Un intrus dans la famille
Le père de Laurent Dubreuil, Robert, lutte contre le cancer de prostate
Deuxième sprinteur le plus rapide du monde, Laurent Dubreuil patine dans un sport où tout doit aller vite. Mais un cancer découvert chez son père nous rappelle qu’il n’exerce pas un contrôle absolu sur la vitesse.
Un diagnostic est venu bousculer sa famille le 29 novembre 2013. Robert Dubreuil, connu comme directeur général de la Fédération de patinage de vitesse du Québec depuis 19 ans, a quitté l’hôtel-Dieu de Lévis ce jour-là avec une annonce qu’il ne voulait pas entendre: cancer de la prostate.
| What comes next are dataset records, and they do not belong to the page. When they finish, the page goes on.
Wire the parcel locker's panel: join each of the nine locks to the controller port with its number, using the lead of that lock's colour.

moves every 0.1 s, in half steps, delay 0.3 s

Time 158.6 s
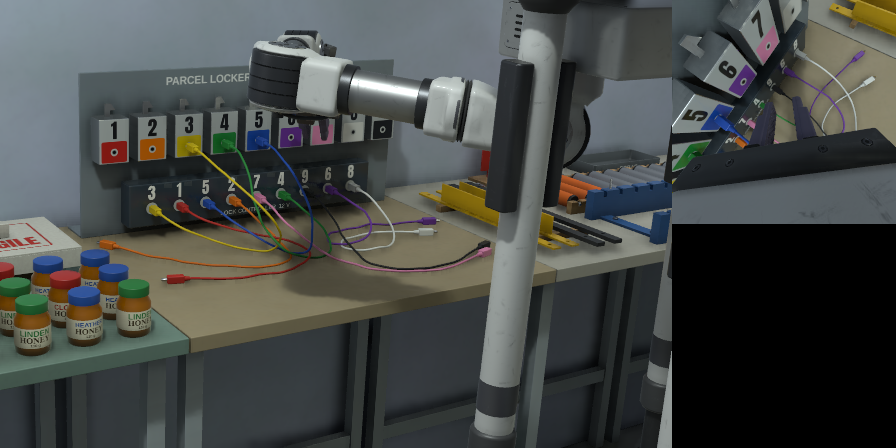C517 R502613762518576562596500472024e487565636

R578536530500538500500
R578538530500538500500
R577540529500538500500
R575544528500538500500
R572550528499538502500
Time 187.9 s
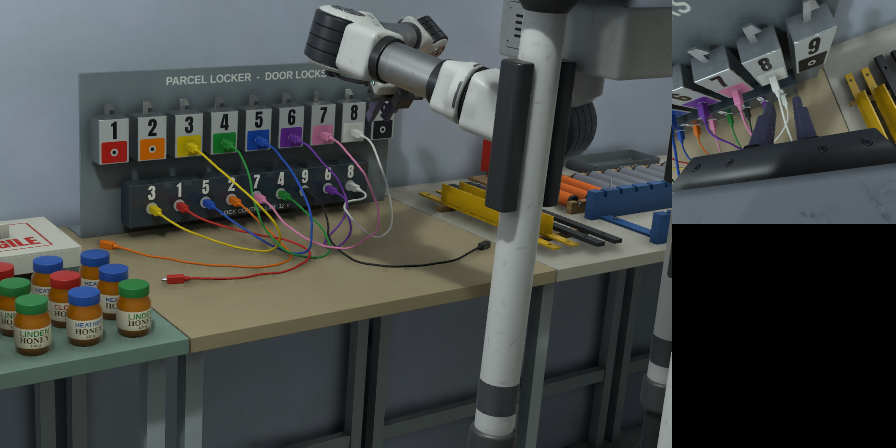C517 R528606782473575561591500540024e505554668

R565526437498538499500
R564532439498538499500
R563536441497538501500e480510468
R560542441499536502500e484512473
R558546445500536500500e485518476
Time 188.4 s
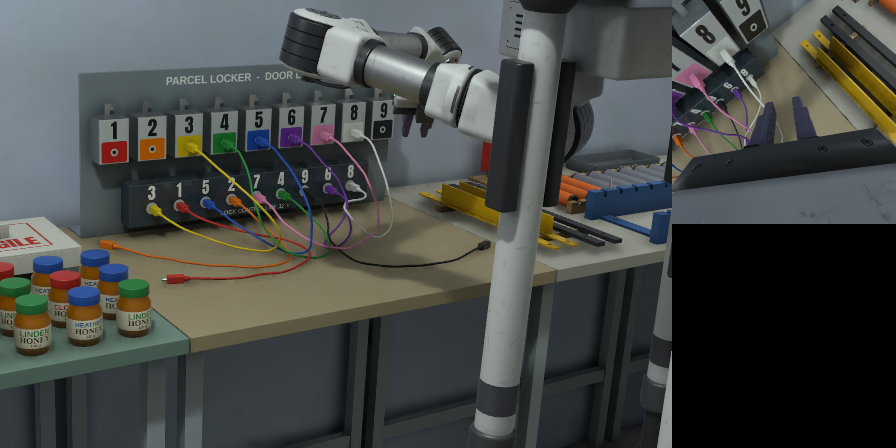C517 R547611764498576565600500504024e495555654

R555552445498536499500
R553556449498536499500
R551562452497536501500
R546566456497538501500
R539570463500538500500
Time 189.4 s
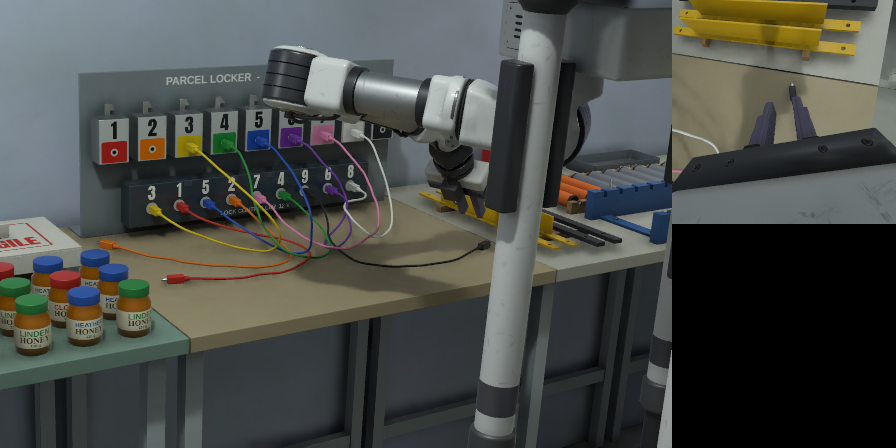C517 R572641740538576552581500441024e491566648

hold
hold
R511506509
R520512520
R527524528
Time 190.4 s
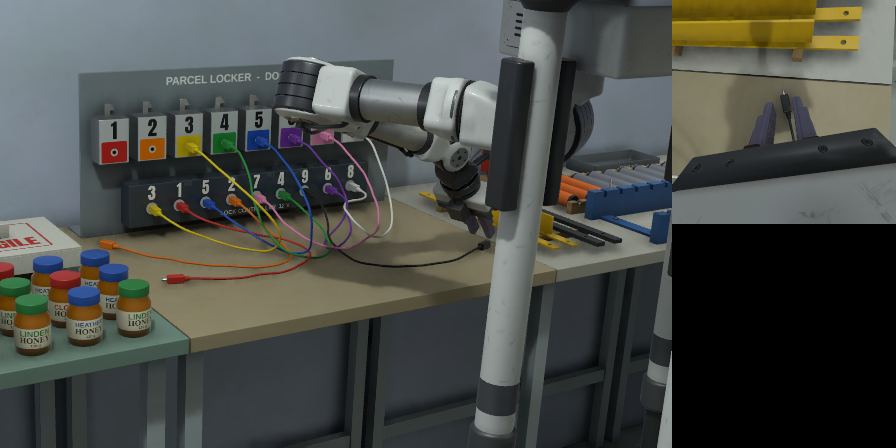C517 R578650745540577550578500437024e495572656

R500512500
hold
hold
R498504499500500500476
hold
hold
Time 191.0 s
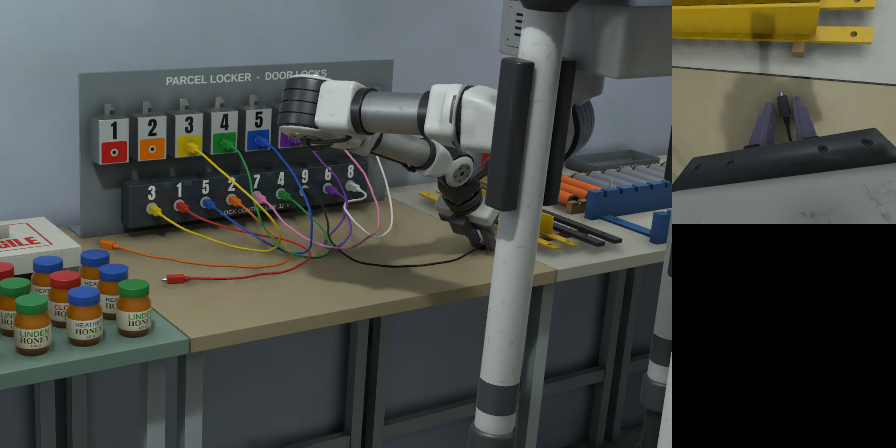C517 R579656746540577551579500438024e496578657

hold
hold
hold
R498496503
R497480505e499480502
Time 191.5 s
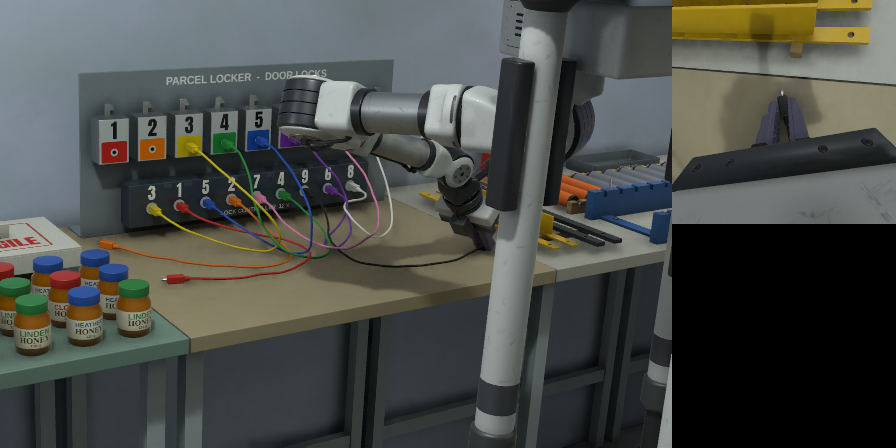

Il avait 46 ans.
«JE NE FAIS PAS PITIÉ»
Chez les Dubreuil, la vie a toujours tourné autour du patin. Robert a terminé 14e au 500 m des Jeux olympiques d’albertville en 1992. La mère, Ariane Loignon, avait participé aux cinq épreuves de longue piste aux Jeux de Calgary. Les deux autres enfants du couple, Daniel et Anna-belle, s’y investissent aussi à un haut niveau national.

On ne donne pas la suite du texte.